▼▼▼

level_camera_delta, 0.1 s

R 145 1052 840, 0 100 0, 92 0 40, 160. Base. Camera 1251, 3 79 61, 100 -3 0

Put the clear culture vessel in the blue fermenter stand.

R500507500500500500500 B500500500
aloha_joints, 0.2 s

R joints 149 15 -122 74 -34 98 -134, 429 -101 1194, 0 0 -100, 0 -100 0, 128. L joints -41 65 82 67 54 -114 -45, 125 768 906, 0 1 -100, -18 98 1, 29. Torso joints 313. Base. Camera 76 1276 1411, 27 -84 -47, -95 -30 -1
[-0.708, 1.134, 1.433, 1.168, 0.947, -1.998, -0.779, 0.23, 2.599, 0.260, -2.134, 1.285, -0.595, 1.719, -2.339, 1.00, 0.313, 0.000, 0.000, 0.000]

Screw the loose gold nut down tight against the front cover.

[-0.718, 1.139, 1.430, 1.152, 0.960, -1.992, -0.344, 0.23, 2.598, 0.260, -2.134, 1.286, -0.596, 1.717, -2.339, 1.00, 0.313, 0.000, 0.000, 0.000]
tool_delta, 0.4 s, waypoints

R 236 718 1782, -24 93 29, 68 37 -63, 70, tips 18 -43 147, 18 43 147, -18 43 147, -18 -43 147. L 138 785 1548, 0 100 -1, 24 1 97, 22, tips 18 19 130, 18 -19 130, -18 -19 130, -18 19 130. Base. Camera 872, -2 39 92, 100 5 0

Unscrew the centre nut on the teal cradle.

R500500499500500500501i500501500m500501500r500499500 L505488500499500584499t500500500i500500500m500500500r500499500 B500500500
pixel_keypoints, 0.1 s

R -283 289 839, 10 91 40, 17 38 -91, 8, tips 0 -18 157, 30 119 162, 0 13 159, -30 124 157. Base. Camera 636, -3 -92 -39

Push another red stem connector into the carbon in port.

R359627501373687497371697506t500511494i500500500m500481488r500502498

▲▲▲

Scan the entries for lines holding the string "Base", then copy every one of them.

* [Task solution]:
R 145 1052 840, 0 100 0, 92 0 40, 160. Base. Camera 1251, 3 79 61, 100 -3 0
R joints 149 15 -122 74 -34 98 -134, 429 -101 1194, 0 0 -100, 0 -100 0, 128. L joints -41 65 82 67 54 -114 -45, 125 768 906, 0 1 -100, -18 98 1, 29. Torso joints 313. Base. Camera 76 1276 1411, 27 -84 -47, -95 -30 -1
R 236 718 1782, -24 93 29, 68 37 -63, 70, tips 18 -43 147, 18 43 147, -18 43 147, -18 -43 147. L 138 785 1548, 0 100 -1, 24 1 97, 22, tips 18 19 130, 18 -19 130, -18 -19 130, -18 19 130. Base. Camera 872, -2 39 92, 100 5 0
R -283 289 839, 10 91 40, 17 38 -91, 8, tips 0 -18 157, 30 119 162, 0 13 159, -30 124 157. Base. Camera 636, -3 -92 -39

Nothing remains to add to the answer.